Prediction in spatial linear model
Define the collection of candidate parameters and fit the model using
spLMstack().
# training and test data sizes
n_train <- 150
n_pred <- 50
data("simGaussian")
dat_train <- simGaussian[1:n_train, ]
dat_pred <- simGaussian[n_train + 1:n_pred, ]

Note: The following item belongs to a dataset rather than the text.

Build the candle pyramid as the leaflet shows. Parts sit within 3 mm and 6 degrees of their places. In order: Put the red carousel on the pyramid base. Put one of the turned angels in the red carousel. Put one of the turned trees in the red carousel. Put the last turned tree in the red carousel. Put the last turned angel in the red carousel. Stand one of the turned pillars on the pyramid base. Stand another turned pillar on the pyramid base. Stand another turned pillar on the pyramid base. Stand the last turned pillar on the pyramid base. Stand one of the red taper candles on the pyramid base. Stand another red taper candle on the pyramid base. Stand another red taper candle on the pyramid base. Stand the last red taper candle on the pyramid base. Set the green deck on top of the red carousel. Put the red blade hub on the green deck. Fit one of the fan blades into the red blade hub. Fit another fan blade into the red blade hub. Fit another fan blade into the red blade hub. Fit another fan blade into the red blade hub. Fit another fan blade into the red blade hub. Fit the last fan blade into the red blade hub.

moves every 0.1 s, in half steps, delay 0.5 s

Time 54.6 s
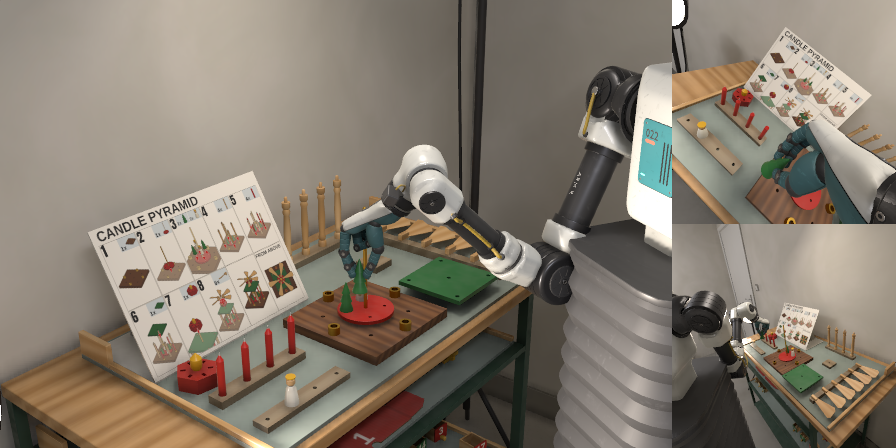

mod1 <- spLMstack(y ~ x1, data = dat_train,
coords = as.matrix(dat_train[, c("s1", "s2")]),
cor.fn = "matern",
params.list = list(phi = c(1.5, 3, 5),
nu = c(0.75, 1.25),
noise_sp_ratio = c(0.5, 1, 2)),
n.samples = 1000, loopd.method = "psis",
parallel = FALSE, solver = "ECOS", verbose = TRUE)
##
## STACKING WEIGHTS:
##
## | phi | nu | noise_sp_ratio | weight |
## +----------+-----+------+----------------+--------+
## | Model 1 | 1.5| 0.75| 0.5| 0.72 |
## | Model 2 | 3.0| 0.75| 0.5| 0.00 |
## | Model 3 | 5.0| 0.75| 0.5| 0.28 |
## | Model 4 | 1.5| 1.25| 0.5| 0.00 |
## | Model 5 | 3.0| 1.25| 0.5| 0.00 |
## | Model 6 | 5.0| 1.25| 0.5| 0.00 |
## | Model 7 | 1.5| 0.75| 1.0| 0.00 |
## | Model 8 | 3.0| 0.75| 1.0| 0.00 |
## | Model 9 | 5.0| 0.75| 1.0| 0.00 |
## | Model 10 | 1.5| 1.25| 1.0| 0.00 |
## | Model 11 | 3.0| 1.25| 1.0| 0.00 |
## | Model 12 | 5.0| 1.25| 1.0| 0.00 |
## | Model 13 | 1.5| 0.75| 2.0| 0.00 |
## | Model 14 | 3.0| 0.75| 2.0| 0.00 |
## | Model 15 | 5.0| 0.75| 2.0| 0.00 |
## | Model 16 | 1.5| 1.25| 2.0| 0.00 |
## | Model 17 | 3.0| 1.25| 2.0| 0.00 |
## | Model 18 | 5.0| 1.25| 2.0| 0.00 |
## +----------+-----+------+----------------+--------+
Define the new coordinates, run posteriorPredict(), and
finally sample from the stacked posterior.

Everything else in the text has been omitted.